Obstruction of Justice
Mr. Mueller has also reportedly conducted an investigation into potential obstruction of justice by the president: possible interference with the special counsel’s efforts, and with the F.B.I.’s before that.
Mr. Barr, among others, has argued that action authorized by the Constitution — like dismissing the F.B.I. director — by definition cannot constitute obstruction. Will the report sidestep these tricky legal questions by showing efforts by Mr. Trump to derail the inquiry that fall plainly outside the scope of presidential authority? To what extent does the obstruction investigation overlap with the collusion investigation — meaning that the special counsel and the F.B.I. understood the president’s apparent efforts at obstruction as part of the troubling pattern of coordination with the Russian government that incited the investigation in the first place?

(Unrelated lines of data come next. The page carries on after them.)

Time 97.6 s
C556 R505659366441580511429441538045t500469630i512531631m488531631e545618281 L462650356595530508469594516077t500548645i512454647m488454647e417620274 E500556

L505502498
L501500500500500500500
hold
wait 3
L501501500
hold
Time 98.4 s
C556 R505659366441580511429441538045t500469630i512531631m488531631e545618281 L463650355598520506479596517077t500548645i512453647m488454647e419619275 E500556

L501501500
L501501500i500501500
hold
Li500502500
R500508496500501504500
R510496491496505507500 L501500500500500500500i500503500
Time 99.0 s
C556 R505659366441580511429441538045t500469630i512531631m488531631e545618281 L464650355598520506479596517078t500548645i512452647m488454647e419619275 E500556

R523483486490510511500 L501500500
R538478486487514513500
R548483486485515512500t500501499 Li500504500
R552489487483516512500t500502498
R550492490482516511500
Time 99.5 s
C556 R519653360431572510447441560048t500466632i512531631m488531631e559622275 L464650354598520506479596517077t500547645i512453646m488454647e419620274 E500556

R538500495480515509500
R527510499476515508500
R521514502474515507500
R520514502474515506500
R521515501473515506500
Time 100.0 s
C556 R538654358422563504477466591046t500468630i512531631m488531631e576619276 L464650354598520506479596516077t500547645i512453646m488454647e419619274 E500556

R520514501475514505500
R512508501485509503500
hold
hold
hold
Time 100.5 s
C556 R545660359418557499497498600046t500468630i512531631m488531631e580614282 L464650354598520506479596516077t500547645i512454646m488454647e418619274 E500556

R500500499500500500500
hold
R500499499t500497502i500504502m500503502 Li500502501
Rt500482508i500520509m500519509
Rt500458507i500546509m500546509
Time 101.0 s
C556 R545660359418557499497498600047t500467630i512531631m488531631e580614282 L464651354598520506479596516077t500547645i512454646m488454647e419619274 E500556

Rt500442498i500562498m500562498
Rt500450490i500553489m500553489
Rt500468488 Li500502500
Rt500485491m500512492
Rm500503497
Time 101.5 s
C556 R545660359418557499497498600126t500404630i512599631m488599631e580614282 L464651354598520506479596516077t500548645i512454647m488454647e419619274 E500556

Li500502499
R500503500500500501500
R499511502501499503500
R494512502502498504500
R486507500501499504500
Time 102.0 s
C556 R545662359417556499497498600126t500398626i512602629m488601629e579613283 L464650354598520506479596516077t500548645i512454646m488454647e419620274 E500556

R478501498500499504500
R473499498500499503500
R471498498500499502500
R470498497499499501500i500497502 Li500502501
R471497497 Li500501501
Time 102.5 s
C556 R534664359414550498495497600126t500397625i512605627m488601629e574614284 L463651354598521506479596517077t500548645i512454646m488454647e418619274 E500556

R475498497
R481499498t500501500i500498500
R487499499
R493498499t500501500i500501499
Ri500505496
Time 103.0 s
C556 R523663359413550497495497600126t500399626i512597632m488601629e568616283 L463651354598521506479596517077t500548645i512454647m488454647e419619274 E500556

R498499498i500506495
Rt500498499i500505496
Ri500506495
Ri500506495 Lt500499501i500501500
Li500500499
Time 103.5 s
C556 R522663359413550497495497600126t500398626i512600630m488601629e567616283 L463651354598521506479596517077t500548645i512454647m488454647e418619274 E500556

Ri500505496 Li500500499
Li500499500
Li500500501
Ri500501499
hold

What proportion of the Mueller report becomes public will hinge on many factors: how much classified information and grand jury material shielded from public disclosure it has; how much of it is arguably protected by executive privilege; to what extent it details criminal conduct, and to what extent Mr. Barr may reasonably argue that the Justice Department has an interest in protecting the privacy of those who are innocent.
The Watergate “road map” first became available to the public in 2018, when a judge ordered it unsealed almost 45 years after it was handed over to Congress. The Starr Report, in contrast, was released within two days of its transmission to the legislature. With any luck, the time frame for release of the Mueller report will be closer to the latter than to the former.